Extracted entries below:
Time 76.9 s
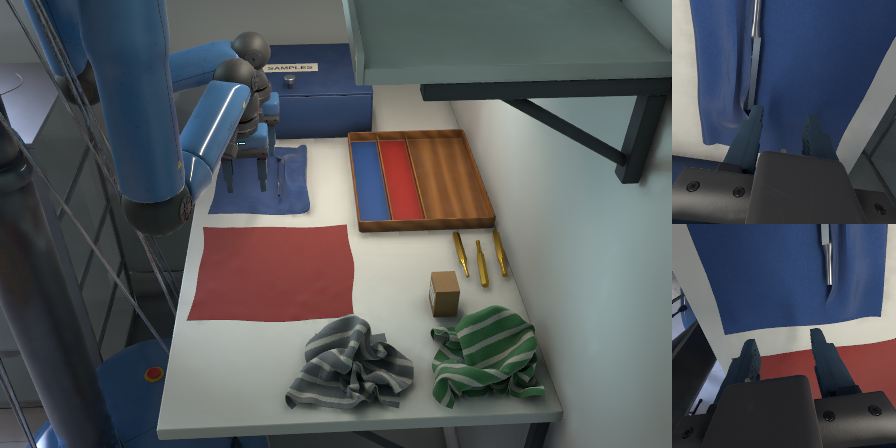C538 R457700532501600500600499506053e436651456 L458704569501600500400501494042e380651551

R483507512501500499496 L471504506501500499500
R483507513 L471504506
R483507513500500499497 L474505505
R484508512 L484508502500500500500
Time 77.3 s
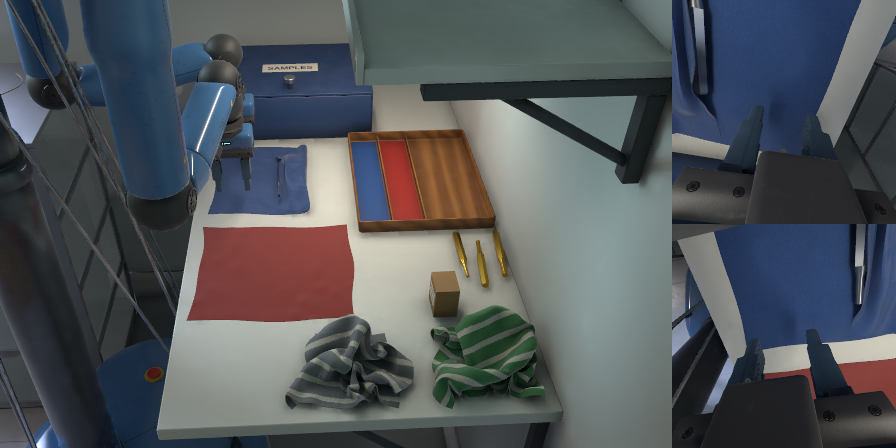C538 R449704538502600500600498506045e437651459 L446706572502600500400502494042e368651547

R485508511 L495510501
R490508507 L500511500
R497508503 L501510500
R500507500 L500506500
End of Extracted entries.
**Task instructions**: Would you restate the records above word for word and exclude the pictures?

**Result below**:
Time 76.9 s
C538 R457700532501600500600499506053e436651456 L458704569501600500400501494042e380651551

R483507512501500499496 L471504506501500499500
R483507513 L471504506
R483507513500500499497 L474505505
R484508512 L484508502500500500500
Time 77.3 s
C538 R449704538502600500600498506045e437651459 L446706572502600500400502494042e368651547

R485508511 L495510501
R490508507 L500511500
R497508503 L501510500
R500507500 L500506500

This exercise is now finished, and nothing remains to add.